Media EncoderでH.264圧縮Flashビデオ
新Media EncoderでF4V書き出しが可能に
新しいMedia Encoderの新機能としては、バッチエンコーディングやAfter Effectsコンポーネントポジション、Premiere Proシーケンスデータの読み込みなどがありますが、今回は、H.264圧縮のFlashビデオファイルであるF4V形式の書き出しがサポートされたことに着目していきます。
従来のMedia EncoderでもH.264圧縮のビデオは、MOV、MP4、3GPなどで書き出すことができました。Flashで利用する場合でも、Flash Player 9.0.115.0以降であればF4Vに限らず、これらのファイル形式でも利用することができました。つまり、H.264で圧縮されたビデオファイルのFlashでの利用はCS4製品のリリース以前から実現できていました。
では、F4V形式で書き出せることのメリットはなんでしょうか。
新しいMedia Encoderでは、F4VファイルにXMPデータとキューポイントの2種類のメタデータを埋め込むことができ、Flash Playerではそれらのデータを取得して利用できます(XMPデータの取得はFlash Player 10が必要)。
XMPデータとは、「Extensible Metadata Platform」の略で、静止画・ビデオ・音声などの各種ファイルに埋め込むための汎用メタデータフォーマットとしてAdobeが提唱しているXMLベースのデータです(図1-1)。各種CS4製品では作成したファイルにXMPデータを埋め込むことができます。
Media Encoderでは、F4V以外の各ビデオファイル形式にもXMPデータを埋め込むことができますが、Flash PlayerからXMPデータを取得して扱うことができるのはFLV形式とF4V形式の2種類となっています。
また、キューポイントに関してはFlashビデオ固有のメタデータなので、FLVやF4V以外のファイルには埋め込むことさえできません。
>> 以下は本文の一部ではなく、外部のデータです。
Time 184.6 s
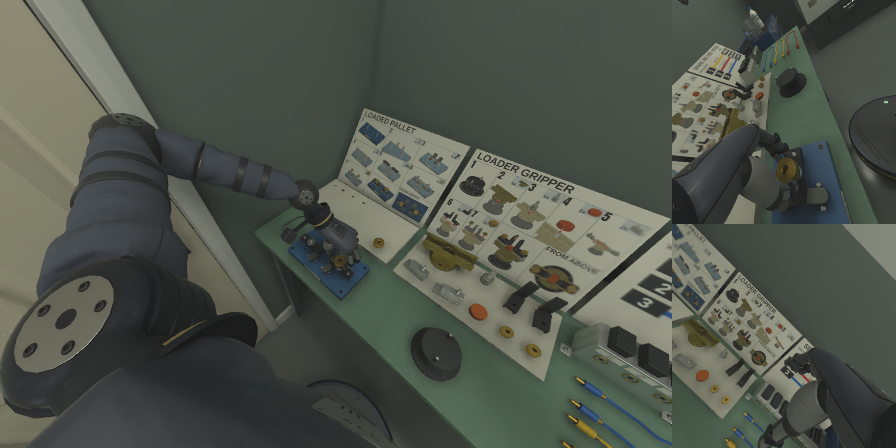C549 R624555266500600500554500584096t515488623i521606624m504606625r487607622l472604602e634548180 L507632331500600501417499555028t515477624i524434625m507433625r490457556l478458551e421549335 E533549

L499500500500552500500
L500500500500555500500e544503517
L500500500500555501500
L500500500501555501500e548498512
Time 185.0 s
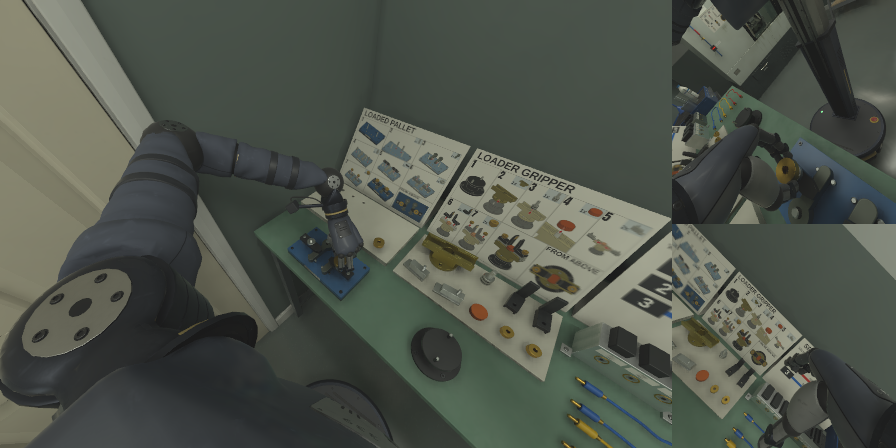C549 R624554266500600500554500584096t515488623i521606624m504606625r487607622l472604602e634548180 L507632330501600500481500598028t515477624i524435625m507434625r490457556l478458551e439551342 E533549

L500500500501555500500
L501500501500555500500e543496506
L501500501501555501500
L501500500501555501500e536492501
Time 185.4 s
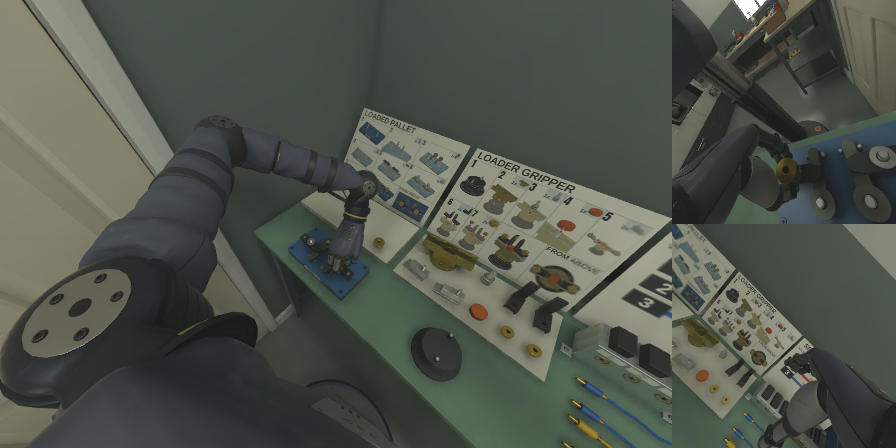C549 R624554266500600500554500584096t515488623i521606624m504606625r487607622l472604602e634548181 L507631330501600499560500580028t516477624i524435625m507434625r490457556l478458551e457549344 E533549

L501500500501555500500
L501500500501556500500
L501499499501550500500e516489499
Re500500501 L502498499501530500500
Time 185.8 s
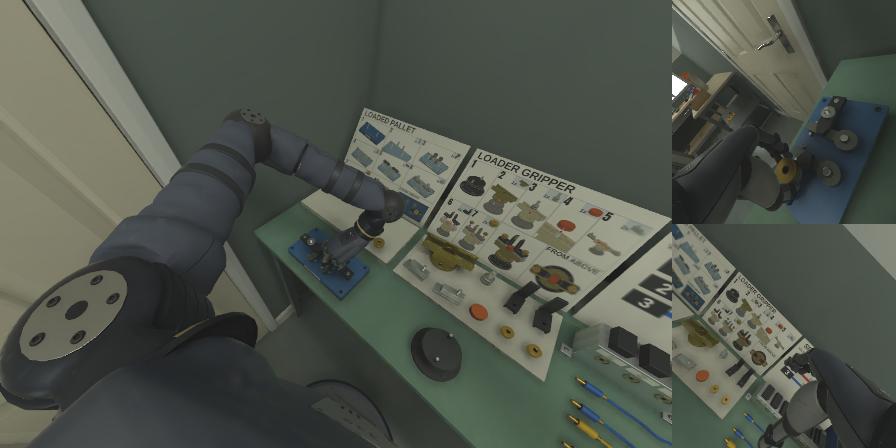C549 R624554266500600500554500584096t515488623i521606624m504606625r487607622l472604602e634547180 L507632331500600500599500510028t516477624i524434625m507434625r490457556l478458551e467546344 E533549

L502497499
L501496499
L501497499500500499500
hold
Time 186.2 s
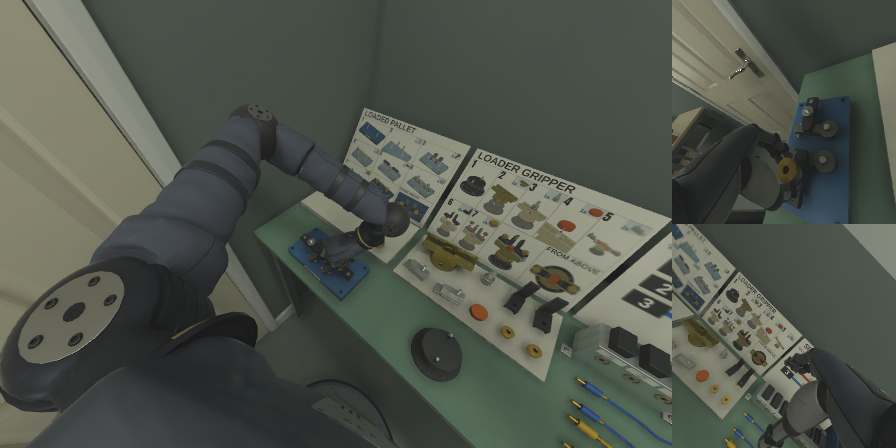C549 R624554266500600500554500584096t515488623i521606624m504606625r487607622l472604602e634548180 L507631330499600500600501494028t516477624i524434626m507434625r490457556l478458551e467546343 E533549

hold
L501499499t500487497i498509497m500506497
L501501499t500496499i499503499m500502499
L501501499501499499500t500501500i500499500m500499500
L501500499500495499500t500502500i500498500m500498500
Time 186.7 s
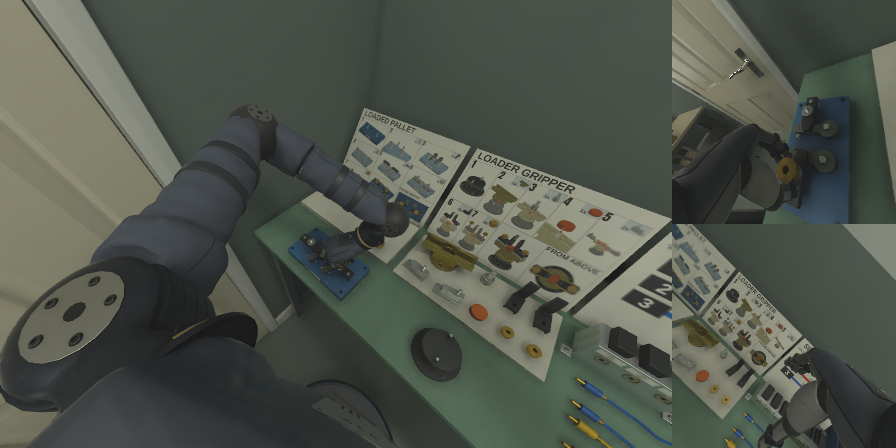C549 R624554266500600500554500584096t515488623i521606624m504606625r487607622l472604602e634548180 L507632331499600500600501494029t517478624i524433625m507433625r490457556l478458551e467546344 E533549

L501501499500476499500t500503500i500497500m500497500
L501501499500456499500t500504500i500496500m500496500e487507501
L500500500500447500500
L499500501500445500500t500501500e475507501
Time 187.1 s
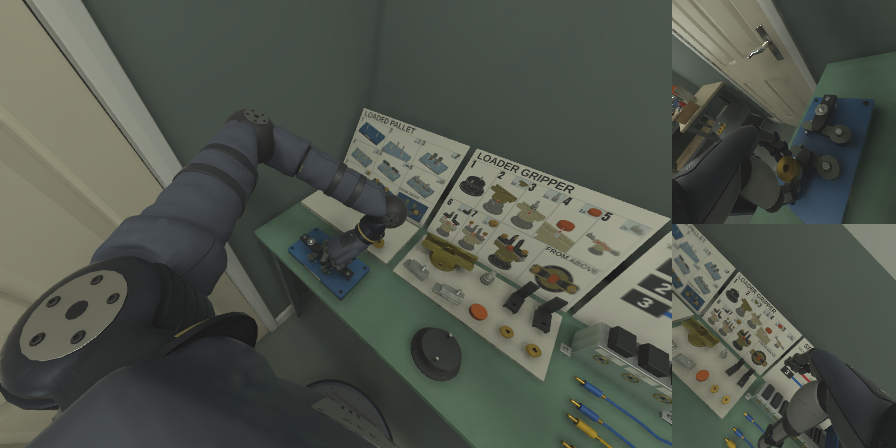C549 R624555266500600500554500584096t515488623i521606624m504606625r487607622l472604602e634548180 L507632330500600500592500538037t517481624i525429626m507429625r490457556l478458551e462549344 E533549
ビデオファイルに埋め込まれたキューポイントのデータは、コンテンツの制御に有効に使うことができる便利な情報なのでこれが利用できるのは大きなアドバンテージと言えるでしょう(図1-2)。
キューポイントとXMPデータの取得
F4Vに埋め込まれたXMPデータを取得するには、onXMPData()コールバック関数を、キューポイントのデータを取得するにはonMetaData()コールバック関数を使います。
XMPデータは、onXMPData()コールバック関数に渡される情報オブジェクトのdataプロパティにXMLデータとして格納され、キューポイントの情報はonMetaData()コールバック関数に渡される情報オブジェクトのcuePointsプロパティに格納されます。
なお、onMetaData()コールバック関数の情報オブジェクトでは、キューポイントだけでなくビデオの長さ(秒)やフレームレート、ビデオストリームの縦横サイズなどの情報もそれぞれプロパティとして格納されています。
onXMPData()、onMetaData()それぞれのコールバック関数で取得した情報を、ムービープレビュー時に出力パネルに表示するスクリプトコード(ActionScript 3.0)は次のようになります。再生するビデオファイル名は「sample.f4v」としています(図1-3)。
実際にこのスクリプトを使って、XMPデータとキューポイントを埋め込んだビデオファイルを再生させて各情報を取得してみると、F4V/FLAはXMPデータを取得できるとする参考ページの記載とは異なる動作をします。Media Encoderで作成した場合、XMPデータはF4Vファイルからは取得することができましたが、FLVファイルからは取得できずXMPデータの内容は「undefined」となってしまいます(図1-4)。
前回(http://thinkit.jp/article/764/1/)紹介したSoundBooth CS4でも、XMPデータやキューポイントを埋め込んだビデオファイルを書き出すことができますが、SoundBooth CS4から書き出したF4V/FLVファイルでは、ともにXMPデータを取得できませんでした。この場合F4VファイルではonXMPData()コールバック関数そのものが実行されず、FLVファイルではMedia Encoderで作成したときと同様に、コールバック関数は実行されるものの「undefined」となってしまいます。
エンコードのためのエンジンは同じものが使われていそうですが、処理の過程で違いが生じているのかもしれません。制作環境によって変わるのかもしれませんが、Flash Playerの問題という可能性も考えられそうです。
XMPデータに関してはさまざまな使い道が考えられますが、使用する際にはMedia Encoderを使い、F4V形式で書き出した上で入念な動作確認を行うのがよいでしょう。